Tech Giants' Tariff & Regulatory Headwinds
- Deirdre Bosa on Silicon Valley's dashed hopes for a friendlier Trump 2.0 administration:
- Apple flies iPhones out of India to beat tariffs but still sees shares down 15% since inauguration.
- Meta and Google face not just tariffs, but also antitrust action: "Meta… could result in the company divesting Instagram and WhatsApp. DOJ… wants Google to sell off its Chrome browser." (47:49)
- AI input costs rise, potentially ceding an edge to China’s state-supported tech sector. “Does American tech now risk falling behind just as demand is exploding?” (48:19)
- “Tech leaders, mega cap CEOs… played nice, maybe thinking that they’d get some relief, but that is not at all the way it’s going. And… China looking very opportunistic, may take the chance to really give their own companies a boost.” (48:52)
Notable/Memorable Quotes
“Throw out the models, throw out the playbook… unless you’re inside the President’s head, you don’t know when this is going to end.”
— Jamie Cox, Harris Financial (21:46)
“It’s not a time to be complacent. I think we all have to be ready for the unexpected… I’ve never sent out so many reports in my life in one week.”
— Nancy Lazar (17:54)
“I think the economy is going to need five rate cuts this year, but it’s only going to get two.”
— Mike Pond (10:48)
“We absolutely did… have a conversation about, can we keep going? My attorney said I’m not the only one… a lot of people are talking about, we just can’t absorb this margin.”
— Megan Lamoth, Foreay Golf (43:04)
“Maybe the best way to put it is there’s not a lot of best case scenario gaming out.”
— Steve Liesman (05:57)
Additional Highlights & Insights
- Fed’s Implicit Backstop: Several experts argue that simply knowing the Fed could intervene is keeping markets from outright seizing, despite volatile moves and widened bid/ask spreads.
- Regulatory Impacts: The consensus is that SLR and other post-crisis bank regulations are constraining market liquidity just when it's needed, and easing these rules could help stabilize Treasury trading.
- Manufacturing’s Limits: Even aggressive attempts to reshore apparel production hit high costs, missing industry infrastructure, and now an overwhelming tariff wall—forcing entrepreneurs into a survival scramble.
For Listeners Who Missed It
This episode captures a U.S. economic and market inflection point—where politics, policy, and geopolitics collide with the lived realities of companies big and small.
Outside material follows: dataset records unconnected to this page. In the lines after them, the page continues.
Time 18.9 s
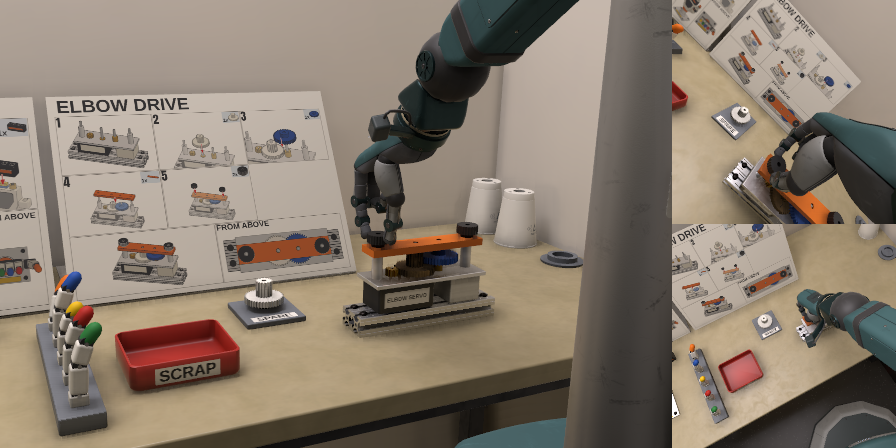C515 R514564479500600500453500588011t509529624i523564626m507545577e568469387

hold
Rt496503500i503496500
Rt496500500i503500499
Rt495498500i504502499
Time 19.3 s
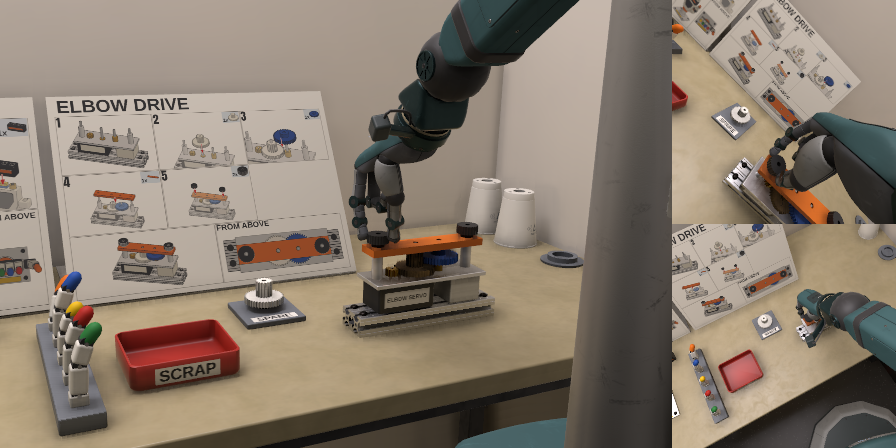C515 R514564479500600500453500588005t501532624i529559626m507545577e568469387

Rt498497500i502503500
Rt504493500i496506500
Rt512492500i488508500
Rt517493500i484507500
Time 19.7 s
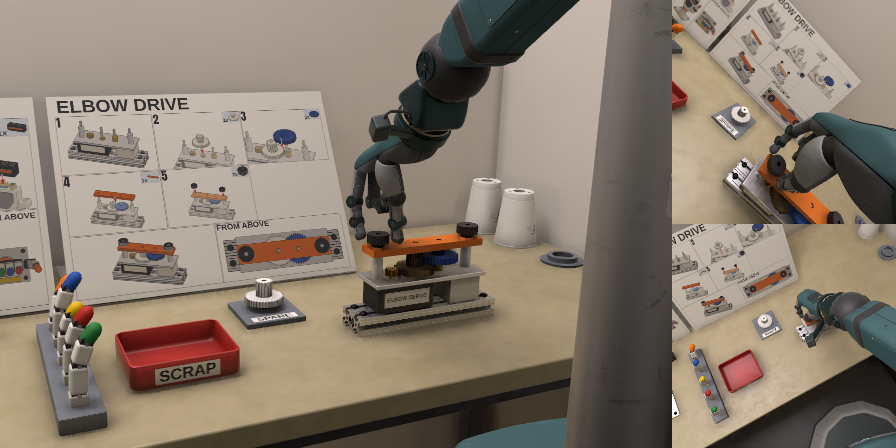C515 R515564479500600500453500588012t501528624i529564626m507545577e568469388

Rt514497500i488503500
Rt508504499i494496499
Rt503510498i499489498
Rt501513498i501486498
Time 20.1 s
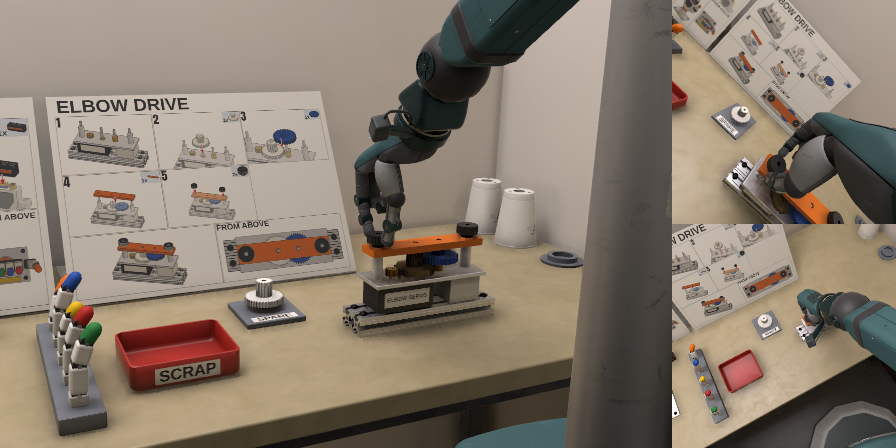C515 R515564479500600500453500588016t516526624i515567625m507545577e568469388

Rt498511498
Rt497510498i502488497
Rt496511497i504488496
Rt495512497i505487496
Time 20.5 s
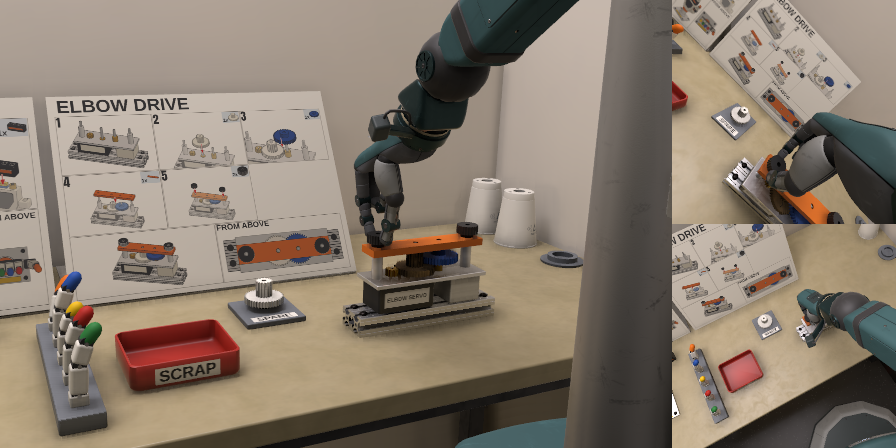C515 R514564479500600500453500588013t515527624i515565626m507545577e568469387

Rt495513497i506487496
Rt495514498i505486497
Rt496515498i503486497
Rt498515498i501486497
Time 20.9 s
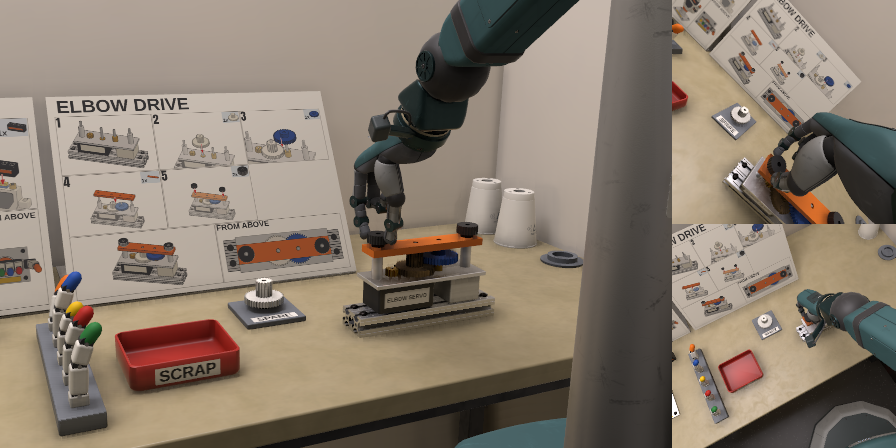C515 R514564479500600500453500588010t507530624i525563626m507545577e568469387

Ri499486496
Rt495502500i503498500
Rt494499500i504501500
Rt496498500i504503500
The tension between sentiment and fundamentals, portfolios and policy, runs throughout, with an urgent tone. Ultimately, panelists suggest vigilance, creativity, and humility—there is no “playbook,” and no one is “cool and calm” in a week where historical moves and new shocks test the system’s resilience.
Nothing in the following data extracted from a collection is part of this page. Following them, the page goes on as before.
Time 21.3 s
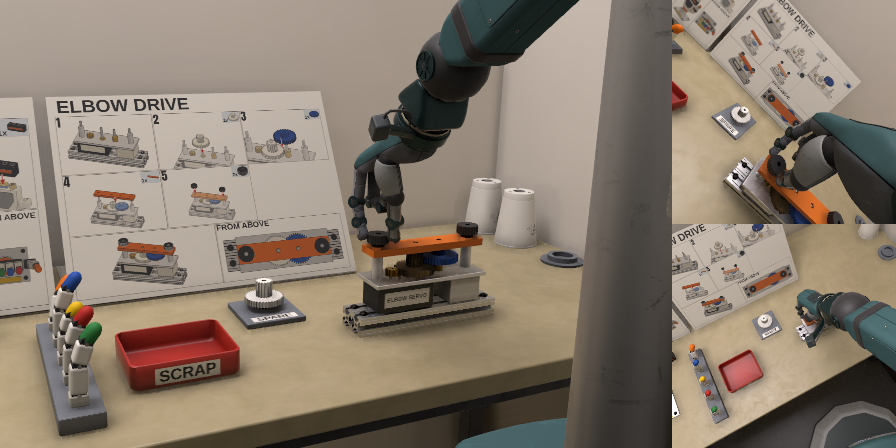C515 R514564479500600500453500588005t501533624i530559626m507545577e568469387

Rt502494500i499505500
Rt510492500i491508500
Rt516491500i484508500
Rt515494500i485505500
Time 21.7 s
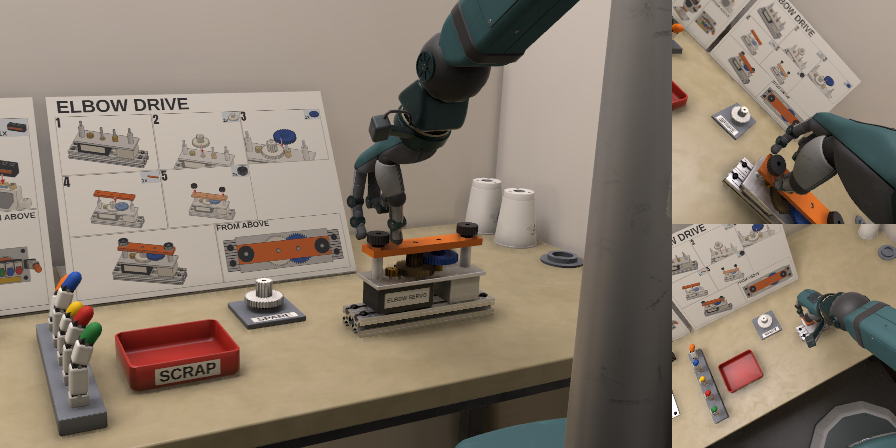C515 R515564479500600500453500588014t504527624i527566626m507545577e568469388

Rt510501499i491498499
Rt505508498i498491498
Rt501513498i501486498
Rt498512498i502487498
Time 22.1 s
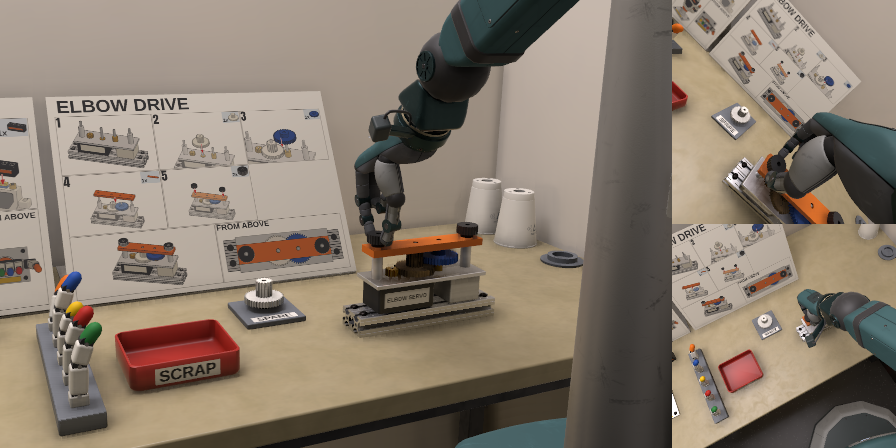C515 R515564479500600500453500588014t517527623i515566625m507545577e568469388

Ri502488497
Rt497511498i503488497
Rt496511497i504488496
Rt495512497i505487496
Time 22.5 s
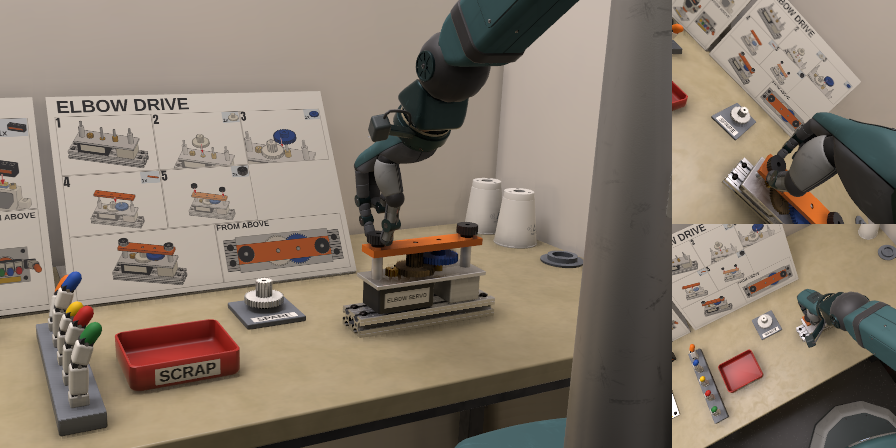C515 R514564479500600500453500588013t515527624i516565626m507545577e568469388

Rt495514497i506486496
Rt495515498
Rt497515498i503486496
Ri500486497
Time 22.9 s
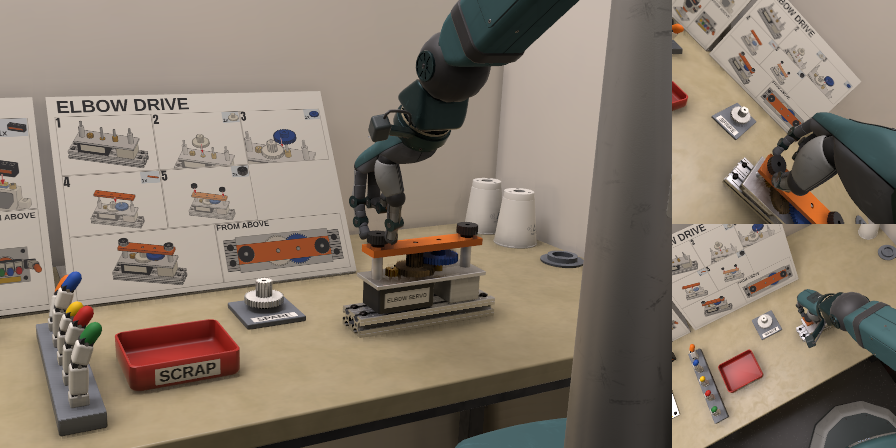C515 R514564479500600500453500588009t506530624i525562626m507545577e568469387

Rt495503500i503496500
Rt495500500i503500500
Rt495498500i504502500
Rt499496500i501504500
Timestamps for Key Segments
- Market Update, Tariffs & Sentiment: 01:01–04:19
- Recession Risk & Economic Analysis: 04:19–11:57
- Bond Market, Housing, Liquidity: 11:57–21:05
- Investor Strategy: 21:11–24:41
- BNY CEO Interview: 26:58–31:58
- Apparel/Repatriation Case Study: 34:46–38:43
- Small Retailer on Tariff Survival: 38:43–43:43
- GM/Auto; Tech Shakeup: 45:07–49:11
Episode concluded with breaking news, further market updates, and a preview of continued tariff impacts and regulatory debate in coming weeks.